Saturday, November 28, 2009

TSO

I'm in a mood that's more foul than normal of late, what with it being that time of year and all. I really want to be festive and happy, but I just can't bring myself to do it. There's a part of me that secretly harbors a little joy in my black heart around this time of year, though goddess only knows why. I think I like the intention of what this time of year could be, though it seems to get lost in the hypocrisy and capitalism of it all. That, and hearing fuckin' Christmas music beginning around Oct 20th. Really, a person can only stand so much festivity.

One of the things that used to be my favorite thing about this time of year was going to see either The Nutcracker or some production of A Christmas Carol (or, on a random couple of years, working on a production A Christmas Carol). My favorite part of A Christmas Carol is Act I Scrooge. Always has been; always will be. I just can't shake that "Bah! Humbug!" feeling of my own. While I have always enjoyed the show, the warm tingly feeling of embracing the Christmas spirit only lasts for me until I hit the exit, and get confronted with other people and I think, "Y'all can just fuck right off." It's pathological, really.

For the last few years, my new tradition has been to see the Trans-siberian Orchestra concert.

About 6 years ago, my partner had turned me on to seeing them.
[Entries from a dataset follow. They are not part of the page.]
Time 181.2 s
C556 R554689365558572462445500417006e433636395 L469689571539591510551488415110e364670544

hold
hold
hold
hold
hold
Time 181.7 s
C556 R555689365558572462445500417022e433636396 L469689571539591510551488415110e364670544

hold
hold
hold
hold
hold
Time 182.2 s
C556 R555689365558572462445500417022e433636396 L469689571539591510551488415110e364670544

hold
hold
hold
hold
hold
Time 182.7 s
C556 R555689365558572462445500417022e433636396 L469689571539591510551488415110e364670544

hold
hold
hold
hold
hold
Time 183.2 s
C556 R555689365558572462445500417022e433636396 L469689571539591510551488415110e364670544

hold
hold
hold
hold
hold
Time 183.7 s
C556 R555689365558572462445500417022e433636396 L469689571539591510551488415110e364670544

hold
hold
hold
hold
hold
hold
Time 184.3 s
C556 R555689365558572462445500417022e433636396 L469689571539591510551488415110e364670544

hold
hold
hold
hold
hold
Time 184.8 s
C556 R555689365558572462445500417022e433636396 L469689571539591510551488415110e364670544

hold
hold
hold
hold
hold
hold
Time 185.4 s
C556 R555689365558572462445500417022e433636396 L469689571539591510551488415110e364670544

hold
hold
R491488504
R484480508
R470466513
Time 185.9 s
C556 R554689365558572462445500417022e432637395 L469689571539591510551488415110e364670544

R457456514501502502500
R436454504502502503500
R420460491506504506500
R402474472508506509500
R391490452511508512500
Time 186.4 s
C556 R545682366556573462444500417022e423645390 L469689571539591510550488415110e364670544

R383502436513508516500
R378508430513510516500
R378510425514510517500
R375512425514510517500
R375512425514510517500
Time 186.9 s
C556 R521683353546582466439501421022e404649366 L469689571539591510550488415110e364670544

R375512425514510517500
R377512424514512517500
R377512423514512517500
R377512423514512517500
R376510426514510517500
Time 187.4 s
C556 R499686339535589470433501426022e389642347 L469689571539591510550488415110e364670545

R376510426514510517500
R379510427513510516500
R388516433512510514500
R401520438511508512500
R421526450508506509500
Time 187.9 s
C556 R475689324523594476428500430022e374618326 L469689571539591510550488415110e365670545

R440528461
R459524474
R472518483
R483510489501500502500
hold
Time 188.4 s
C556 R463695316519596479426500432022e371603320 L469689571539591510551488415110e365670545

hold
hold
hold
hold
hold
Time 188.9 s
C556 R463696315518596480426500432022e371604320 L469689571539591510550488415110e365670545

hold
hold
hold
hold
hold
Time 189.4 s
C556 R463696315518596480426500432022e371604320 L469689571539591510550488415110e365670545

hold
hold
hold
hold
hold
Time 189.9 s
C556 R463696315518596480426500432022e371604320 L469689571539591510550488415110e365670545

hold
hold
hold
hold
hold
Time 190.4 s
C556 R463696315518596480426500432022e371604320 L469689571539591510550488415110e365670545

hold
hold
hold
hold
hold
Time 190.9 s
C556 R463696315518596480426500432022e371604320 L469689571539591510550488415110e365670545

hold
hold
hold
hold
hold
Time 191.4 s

All I had known previously was that song that was played on the radio at this time of year, "Sarajevo, 12/25", but everyone calls it "Christmas in Sarajevo." Now, I'm not a big fan of going to the symphony (and if you have only heard TSO's music, you'd think it's just classical music played with a rock beat). I wasn't really jazzed about the idea of going to a symphony concert (boring!!), even it was all rocked out. He was beside himself: we had floor seats and he was like a kid in a candy store. I had spend the entire day looking forward to getting back home after the concert: I had images of my childhood, having Christmas shoved down my throat, forced merriment coupled with threats of violence if I didn't enjoy the godddamned holiday season. So I was more than a little nonplussed with the idea of having all that irritating shit thrown in my face again. I can't tell you how much I didn't want to go to the concert.

We got to the concert hall (the stadium used for rock concerts) and walked in. It looked like a typical rock concert set up: a stage with insruments all over; there were Christmas carols being piped over the PA system, quietly, but loud enough to hear and think, God this fucking sucks. Where's the bar?

After having spent the whole day bickering and sniping at each other, the last thing I wanted was to be stuck in a room that was 5,000+ people strong (or however many people go to a concert), rabid with holiday excitement.

After what felt to be an eternal wait, the concert began. The lights went down, the crowd roared.
And it happened.

I was transported. It. Was. Stunning.

The lights, the sounds, the amazing energy... I have never before or since been to any other concert like this one. (Read the story here.)

When he took the stage and opened his mouth, and the first notes of his song hit me, I immediately fell in love with Guy LeMonnier--his voice literally moved me to tears, it was so beautiful and rich. He sadly no longer tours with TSO, and the replacement for his is pretty okay, but the performer lacks a certain je ne sais quoi. Just sitting here typing this, remembering Guy's voice brings a tear to my eye. It's freakish and unsettling that I have such a reaction, and his songs are probably the only "Christmas" songs that I can stand listening to in mid-July even (and yes, I'll still tear up at the sound of his voice).

Tonight I am going to see the TSO concert again. I think this will be the either the 5th or 6th year I have seen them; I look forward to it now every year. It's my own little piece of the holiday season that I hold dear and embrace, and allows me to celebrate in my own way.

It's a concert I recommend to everyone, even those who have little black anti-Christmas hearts like mine. It's the most amazing concert experience one could ever have--fun, exciting, stimulating visually in ways that are entirely unexpected. I have seen it from the floor, from the back, from the side.... it's never a bad show, even in the cheap seats.

So, in honor of a most incredible concert experience, Happy TSO everybody.